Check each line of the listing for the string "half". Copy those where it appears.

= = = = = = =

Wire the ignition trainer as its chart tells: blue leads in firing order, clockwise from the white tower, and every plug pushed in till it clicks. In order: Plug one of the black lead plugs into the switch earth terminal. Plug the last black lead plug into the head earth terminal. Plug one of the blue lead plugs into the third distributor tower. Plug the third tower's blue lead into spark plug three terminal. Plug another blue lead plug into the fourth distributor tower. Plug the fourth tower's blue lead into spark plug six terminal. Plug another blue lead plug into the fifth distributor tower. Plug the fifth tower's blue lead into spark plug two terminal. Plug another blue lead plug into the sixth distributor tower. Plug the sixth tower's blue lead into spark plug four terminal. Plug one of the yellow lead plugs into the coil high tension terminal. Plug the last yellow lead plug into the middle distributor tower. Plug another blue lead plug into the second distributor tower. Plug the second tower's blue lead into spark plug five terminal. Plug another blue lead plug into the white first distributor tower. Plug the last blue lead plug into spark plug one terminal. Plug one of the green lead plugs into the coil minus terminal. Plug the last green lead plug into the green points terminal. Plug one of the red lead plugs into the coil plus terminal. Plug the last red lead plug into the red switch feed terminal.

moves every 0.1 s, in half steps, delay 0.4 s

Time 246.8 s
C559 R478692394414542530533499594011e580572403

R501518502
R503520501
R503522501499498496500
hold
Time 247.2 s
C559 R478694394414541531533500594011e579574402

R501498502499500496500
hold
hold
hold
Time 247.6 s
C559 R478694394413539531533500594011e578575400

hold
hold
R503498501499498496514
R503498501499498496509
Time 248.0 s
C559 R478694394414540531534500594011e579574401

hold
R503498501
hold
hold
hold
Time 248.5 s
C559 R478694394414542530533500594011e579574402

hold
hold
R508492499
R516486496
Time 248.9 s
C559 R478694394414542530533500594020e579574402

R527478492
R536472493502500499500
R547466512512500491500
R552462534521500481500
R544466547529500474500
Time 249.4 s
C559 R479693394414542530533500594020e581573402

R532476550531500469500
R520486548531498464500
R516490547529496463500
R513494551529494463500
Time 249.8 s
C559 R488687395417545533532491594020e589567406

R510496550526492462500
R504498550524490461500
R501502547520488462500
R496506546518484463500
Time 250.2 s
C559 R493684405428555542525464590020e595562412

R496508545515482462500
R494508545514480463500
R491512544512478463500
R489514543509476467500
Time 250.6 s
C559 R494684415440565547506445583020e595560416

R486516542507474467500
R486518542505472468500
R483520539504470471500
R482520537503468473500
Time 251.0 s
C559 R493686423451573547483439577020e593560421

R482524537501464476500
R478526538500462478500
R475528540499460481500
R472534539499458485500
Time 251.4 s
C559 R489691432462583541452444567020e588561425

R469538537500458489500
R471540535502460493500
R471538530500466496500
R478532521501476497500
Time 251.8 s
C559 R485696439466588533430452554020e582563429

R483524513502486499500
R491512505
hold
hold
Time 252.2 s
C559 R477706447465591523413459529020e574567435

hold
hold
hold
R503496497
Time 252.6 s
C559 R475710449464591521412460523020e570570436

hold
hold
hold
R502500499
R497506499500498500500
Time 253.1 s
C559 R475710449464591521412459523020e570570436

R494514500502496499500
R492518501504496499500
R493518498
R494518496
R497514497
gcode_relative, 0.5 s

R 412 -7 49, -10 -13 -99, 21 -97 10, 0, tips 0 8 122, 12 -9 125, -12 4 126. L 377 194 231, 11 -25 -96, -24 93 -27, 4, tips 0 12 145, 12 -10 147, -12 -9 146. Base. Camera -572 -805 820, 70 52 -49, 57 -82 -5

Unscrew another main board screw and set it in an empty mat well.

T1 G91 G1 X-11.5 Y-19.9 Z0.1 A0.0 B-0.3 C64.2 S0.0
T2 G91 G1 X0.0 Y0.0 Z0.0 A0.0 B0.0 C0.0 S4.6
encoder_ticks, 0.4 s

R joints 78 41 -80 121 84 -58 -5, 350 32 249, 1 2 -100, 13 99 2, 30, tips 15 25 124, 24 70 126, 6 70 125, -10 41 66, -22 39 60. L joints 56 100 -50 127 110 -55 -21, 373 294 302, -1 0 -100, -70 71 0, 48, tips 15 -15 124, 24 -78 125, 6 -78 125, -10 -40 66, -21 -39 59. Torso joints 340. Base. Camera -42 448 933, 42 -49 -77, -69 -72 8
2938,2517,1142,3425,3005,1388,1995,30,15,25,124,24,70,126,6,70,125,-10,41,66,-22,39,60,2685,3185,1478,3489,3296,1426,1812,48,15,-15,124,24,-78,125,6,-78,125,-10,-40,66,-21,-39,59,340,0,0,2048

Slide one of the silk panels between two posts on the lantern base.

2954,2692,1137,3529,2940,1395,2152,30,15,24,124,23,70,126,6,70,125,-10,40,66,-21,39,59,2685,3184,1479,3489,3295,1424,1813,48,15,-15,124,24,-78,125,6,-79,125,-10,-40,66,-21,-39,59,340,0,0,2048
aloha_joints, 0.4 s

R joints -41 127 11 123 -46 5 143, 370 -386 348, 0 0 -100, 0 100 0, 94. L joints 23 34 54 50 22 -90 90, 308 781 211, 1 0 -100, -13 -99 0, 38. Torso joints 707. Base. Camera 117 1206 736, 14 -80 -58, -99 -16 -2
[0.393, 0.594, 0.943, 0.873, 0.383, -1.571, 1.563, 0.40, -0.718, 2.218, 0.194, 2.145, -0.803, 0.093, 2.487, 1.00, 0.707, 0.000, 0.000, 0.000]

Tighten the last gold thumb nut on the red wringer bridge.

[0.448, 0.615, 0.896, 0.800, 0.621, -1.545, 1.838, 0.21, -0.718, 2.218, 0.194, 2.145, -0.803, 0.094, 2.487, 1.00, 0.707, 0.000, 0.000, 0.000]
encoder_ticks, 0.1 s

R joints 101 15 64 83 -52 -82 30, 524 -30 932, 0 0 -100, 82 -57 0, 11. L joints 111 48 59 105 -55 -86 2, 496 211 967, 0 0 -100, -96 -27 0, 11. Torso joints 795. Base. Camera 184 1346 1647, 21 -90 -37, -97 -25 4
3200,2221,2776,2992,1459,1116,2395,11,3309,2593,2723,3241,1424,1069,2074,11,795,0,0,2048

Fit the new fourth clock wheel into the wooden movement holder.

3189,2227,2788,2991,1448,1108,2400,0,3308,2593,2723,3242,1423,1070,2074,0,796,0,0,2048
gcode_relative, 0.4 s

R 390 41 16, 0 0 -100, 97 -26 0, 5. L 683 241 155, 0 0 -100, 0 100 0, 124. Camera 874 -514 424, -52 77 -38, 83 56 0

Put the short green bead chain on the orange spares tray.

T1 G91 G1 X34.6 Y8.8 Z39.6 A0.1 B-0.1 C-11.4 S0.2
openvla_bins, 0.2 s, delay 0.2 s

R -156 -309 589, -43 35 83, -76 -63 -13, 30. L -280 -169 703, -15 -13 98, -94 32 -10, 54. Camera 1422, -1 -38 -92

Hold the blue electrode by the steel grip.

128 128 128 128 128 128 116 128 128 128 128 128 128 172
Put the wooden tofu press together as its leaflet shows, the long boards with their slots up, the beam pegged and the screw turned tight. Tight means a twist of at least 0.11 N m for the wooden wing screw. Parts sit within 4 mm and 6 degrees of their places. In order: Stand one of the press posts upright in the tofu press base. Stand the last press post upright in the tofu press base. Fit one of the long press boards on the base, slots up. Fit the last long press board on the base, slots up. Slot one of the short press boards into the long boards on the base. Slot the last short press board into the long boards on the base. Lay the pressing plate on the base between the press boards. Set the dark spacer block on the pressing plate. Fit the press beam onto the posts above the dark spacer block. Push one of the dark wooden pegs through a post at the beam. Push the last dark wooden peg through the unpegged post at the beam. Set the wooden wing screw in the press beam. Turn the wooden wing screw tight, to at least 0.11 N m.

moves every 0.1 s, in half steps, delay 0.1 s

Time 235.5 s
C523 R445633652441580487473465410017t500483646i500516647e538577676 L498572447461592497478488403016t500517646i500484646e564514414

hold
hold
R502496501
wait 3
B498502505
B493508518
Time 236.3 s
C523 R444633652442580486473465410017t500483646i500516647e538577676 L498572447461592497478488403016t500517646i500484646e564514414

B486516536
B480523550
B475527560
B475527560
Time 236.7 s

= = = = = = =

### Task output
moves every 0.1 s, in half steps, delay 0.4 s
moves every 0.1 s, in half steps, delay 0.1 s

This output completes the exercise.